Episode 46 | Yellowstone National Park to Gardiner, MT

We had come specifically to see the Grand Prismatic Spring. You’ve seen the photos. That impossible aerial view of concentric rings of color, blue and green fading out to orange and rust, one of the most photographed thermal features on earth. The kind of thing that makes you feel like you’re standing on another planet.
What we got instead was fog.
Thick, cold, impenetrable morning fog hanging over the entire basin. The spring was in there somewhere, doing its thing at nearly 200 degrees, but you couldn’t see any of it. Just steam rising out of white nothingness, the boardwalk disappearing into the mist ahead of us, and Denise and Becca looking at me with the expression of people who were not entirely sure why they were outside this early.

Here’s the thing though. There was something about it. The place still had a presence, even hidden. You could feel the heat coming up from the ground, hear the quiet gurgle of water, sense the scale of what was beneath the fog even if you couldn’t see it. Some places don’t need to perform for you. They just exist, on their own terms, and you either meet them where they are or you don’t. That morning we met Grand Prismatic in the fog, and honestly it might have been more memorable than the postcard version.
I’ll be back for the postcard version. But I’m keeping this one too.

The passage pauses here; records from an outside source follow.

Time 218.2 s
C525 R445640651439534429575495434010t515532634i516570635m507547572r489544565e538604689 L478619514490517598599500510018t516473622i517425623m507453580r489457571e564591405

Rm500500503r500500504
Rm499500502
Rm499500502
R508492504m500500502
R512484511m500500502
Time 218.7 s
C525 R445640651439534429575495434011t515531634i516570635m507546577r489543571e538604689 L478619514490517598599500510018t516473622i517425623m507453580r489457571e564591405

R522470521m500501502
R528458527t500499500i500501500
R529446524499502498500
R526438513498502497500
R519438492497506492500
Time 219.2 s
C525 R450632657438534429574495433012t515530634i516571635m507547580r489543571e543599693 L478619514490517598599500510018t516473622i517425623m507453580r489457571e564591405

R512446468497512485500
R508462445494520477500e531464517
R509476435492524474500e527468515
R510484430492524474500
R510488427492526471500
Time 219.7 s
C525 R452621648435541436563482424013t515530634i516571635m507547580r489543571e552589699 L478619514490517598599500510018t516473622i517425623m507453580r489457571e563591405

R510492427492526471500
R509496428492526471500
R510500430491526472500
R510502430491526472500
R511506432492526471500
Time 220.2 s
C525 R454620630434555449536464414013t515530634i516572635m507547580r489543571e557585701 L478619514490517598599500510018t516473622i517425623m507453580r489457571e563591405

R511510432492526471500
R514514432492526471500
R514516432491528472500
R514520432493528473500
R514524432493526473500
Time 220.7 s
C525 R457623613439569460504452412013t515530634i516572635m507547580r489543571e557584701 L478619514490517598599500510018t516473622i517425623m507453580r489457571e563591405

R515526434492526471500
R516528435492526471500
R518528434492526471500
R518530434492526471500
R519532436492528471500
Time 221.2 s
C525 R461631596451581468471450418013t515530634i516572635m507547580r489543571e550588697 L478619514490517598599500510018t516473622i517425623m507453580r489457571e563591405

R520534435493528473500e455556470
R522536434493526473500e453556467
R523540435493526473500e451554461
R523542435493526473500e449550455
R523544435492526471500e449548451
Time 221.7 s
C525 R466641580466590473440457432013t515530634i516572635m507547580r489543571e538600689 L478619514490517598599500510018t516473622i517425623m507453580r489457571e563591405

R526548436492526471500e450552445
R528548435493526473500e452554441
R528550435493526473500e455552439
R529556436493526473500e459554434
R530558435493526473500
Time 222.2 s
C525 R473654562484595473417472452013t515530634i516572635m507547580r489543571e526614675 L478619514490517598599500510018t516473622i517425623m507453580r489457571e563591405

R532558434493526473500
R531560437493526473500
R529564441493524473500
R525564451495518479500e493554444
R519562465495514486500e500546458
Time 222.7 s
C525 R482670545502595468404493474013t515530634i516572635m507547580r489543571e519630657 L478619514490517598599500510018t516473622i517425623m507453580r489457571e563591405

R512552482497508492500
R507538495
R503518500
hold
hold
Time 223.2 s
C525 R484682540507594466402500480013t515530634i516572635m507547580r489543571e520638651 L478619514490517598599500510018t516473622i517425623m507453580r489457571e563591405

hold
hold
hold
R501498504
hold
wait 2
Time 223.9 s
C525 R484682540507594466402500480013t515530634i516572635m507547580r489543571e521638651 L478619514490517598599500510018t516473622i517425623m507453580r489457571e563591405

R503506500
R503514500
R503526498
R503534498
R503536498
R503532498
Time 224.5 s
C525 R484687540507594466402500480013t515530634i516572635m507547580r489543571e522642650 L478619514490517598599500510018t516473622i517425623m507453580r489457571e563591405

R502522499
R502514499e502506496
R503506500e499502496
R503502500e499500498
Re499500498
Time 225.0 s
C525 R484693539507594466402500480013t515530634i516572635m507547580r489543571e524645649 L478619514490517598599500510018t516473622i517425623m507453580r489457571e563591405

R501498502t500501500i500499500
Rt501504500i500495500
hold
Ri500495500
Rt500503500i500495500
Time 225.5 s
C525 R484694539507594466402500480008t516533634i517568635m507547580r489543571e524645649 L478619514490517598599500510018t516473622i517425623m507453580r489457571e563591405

The Snow Lodge: A Brief Honest Review
I don’t write hotel reviews. This is not something I do. I’ve stayed in places that ranged from very good to genuinely questionable and I’ve never once left a Google review. But I’m leaving this in because if you’re planning a trip to Yellowstone and considering the Old Faithful Snow Lodge, you deserve to know what we found.
The lodge is under major renovation. A tower crane, scaffolding on most of the building, construction fencing blocking a good portion of the exits, and noise levels during the day that were impressive in the wrong direction. None of this was mentioned on the booking website.
We brought this up. They gave us a discount on one night, roughly 30%, which was a reasonable gesture. Becca put it well: when your guests are already dealing with a disrupted experience, that’s exactly when you go above and beyond on service. That didn’t happen. The staff wasn’t over-accommodating. Denise didn’t like her dinner and nobody offered to fix it. When you’re charging what they charge and delivering half the experience, the math doesn’t work.
To be clear, we’d probably stay there again because the location is genuinely unbeatable. Nothing else puts you that close to the geyser basin. But go in knowing what you’re getting, and book during off-season if you can.

The Grand Canyon of Yellowstone
We headed north through the park toward Gardiner, which meant passing through some of the most varied terrain I’ve seen anywhere. Geysers, waterfalls, canyon walls, open meadows, dense forest. Yellowstone doesn’t commit to one landscape. It just keeps switching on you.
We stopped at Inspiration Point on the Grand Canyon of Yellowstone, which is one of those places where the name is entirely accurate and still somehow undersells it. The Yellowstone River has carved a canyon through layers of volcanic rock over hundreds of thousands of years, and the result is a set of overlooks that keep revealing new angles every time you round a bend along the rim trail.
The trick, which I’ll pass along: drive past the main mob of tour buses, keep going to the oversized RV parking area, and walk up from there. When we did it, there were maybe two other people. The same canyon, the same view, without the crowd. That’s the move.
Along the way we also made an unplanned stop where a ranger gave an impromptu lesson on antlers, the differences between deer and elk and pronghorn, what they’re made of, how fast they grow. It was one of those unexpected roadside moments that you don’t plan for and end up remembering.
The Traffic Situation
Somewhere on the drive north, we stopped. And kept stopping. Eventually it became clear that there was an ambulance involved, and from what we could see it appeared to be somewhat precariously positioned near the edge of the road. In a canyon. The kind of situation where a real reporter would have gotten out with a camera and I, not being a real reporter, stayed in the car and waited. We were there a good while. Everyone was fine as far as we could tell. Yellowstone keeps you on your toes.

Gardiner, and Unexpected Wildlife
We checked into a cabin just outside Gardiner at the north entrance of the park, which turned out to be a good call. After dinner, wandering back through town, we found an elk. Just standing there, in the neighborhood, going about her business with the complete indifference that large animals in small towns seem to project.
Then we drove back into the park for a quick evening pass through Mammoth Hot Springs and found dozens of elk spread across the hillside in the fading light. I got a few shots from the car. They’re not great. But seeing that many elk in one place, moving through the thermal landscape at dusk, is the kind of thing that makes you reconsider where you stay on your next Yellowstone trip.
There’s a cliffhanger for the next episode. Something was outside the cabin in the morning. I’ll leave it at that.